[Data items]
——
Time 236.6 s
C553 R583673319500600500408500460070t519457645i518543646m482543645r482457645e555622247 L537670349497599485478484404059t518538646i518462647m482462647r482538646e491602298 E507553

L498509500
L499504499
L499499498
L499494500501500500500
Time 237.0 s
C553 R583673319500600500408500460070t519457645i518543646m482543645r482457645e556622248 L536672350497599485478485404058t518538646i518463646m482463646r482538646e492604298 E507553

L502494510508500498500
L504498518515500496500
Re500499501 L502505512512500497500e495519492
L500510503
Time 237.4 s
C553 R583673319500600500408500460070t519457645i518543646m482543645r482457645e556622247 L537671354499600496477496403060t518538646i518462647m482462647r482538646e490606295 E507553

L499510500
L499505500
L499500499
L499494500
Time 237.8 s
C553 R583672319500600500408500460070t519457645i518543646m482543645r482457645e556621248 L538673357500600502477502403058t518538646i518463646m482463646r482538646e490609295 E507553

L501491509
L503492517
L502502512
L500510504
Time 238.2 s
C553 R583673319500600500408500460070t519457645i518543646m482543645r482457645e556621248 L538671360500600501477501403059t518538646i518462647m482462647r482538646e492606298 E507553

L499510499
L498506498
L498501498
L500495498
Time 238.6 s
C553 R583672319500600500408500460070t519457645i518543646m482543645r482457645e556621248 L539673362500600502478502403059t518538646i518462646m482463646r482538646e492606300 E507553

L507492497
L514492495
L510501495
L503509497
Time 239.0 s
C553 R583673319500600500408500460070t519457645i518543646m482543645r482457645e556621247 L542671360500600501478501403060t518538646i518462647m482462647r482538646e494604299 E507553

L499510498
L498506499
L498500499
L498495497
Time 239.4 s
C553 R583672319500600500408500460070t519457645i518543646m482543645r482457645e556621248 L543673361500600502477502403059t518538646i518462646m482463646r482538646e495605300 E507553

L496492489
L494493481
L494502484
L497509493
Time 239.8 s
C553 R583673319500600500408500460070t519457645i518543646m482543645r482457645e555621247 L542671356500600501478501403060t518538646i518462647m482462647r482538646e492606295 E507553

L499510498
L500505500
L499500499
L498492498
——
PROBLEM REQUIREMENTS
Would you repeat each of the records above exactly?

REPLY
Time 236.6 s
C553 R583673319500600500408500460070t519457645i518543646m482543645r482457645e555622247 L537670349497599485478484404059t518538646i518462647m482462647r482538646e491602298 E507553

L498509500
L499504499
L499499498
L499494500501500500500
Time 237.0 s
C553 R583673319500600500408500460070t519457645i518543646m482543645r482457645e556622248 L536672350497599485478485404058t518538646i518463646m482463646r482538646e492604298 E507553

L502494510508500498500
L504498518515500496500
Re500499501 L502505512512500497500e495519492
L500510503
Time 237.4 s
C553 R583673319500600500408500460070t519457645i518543646m482543645r482457645e556622247 L537671354499600496477496403060t518538646i518462647m482462647r482538646e490606295 E507553

L499510500
L499505500
L499500499
L499494500
Time 237.8 s
C553 R583672319500600500408500460070t519457645i518543646m482543645r482457645e556621248 L538673357500600502477502403058t518538646i518463646m482463646r482538646e490609295 E507553

L501491509
L503492517
L502502512
L500510504
Time 238.2 s
C553 R583673319500600500408500460070t519457645i518543646m482543645r482457645e556621248 L538671360500600501477501403059t518538646i518462647m482462647r482538646e492606298 E507553

L499510499
L498506498
L498501498
L500495498
Time 238.6 s
C553 R583672319500600500408500460070t519457645i518543646m482543645r482457645e556621248 L539673362500600502478502403059t518538646i518462646m482463646r482538646e492606300 E507553

L507492497
L514492495
L510501495
L503509497
Time 239.0 s
C553 R583673319500600500408500460070t519457645i518543646m482543645r482457645e556621247 L542671360500600501478501403060t518538646i518462647m482462647r482538646e494604299 E507553

L499510498
L498506499
L498500499
L498495497
Time 239.4 s
C553 R583672319500600500408500460070t519457645i518543646m482543645r482457645e556621248 L543673361500600502477502403059t518538646i518462646m482463646r482538646e495605300 E507553

L496492489
L494493481
L494502484
L497509493
Time 239.8 s
C553 R583673319500600500408500460070t519457645i518543646m482543645r482457645e555621247 L542671356500600501478501403060t518538646i518462647m482462647r482538646e492606295 E507553

L499510498
L500505500
L499500499
L498492498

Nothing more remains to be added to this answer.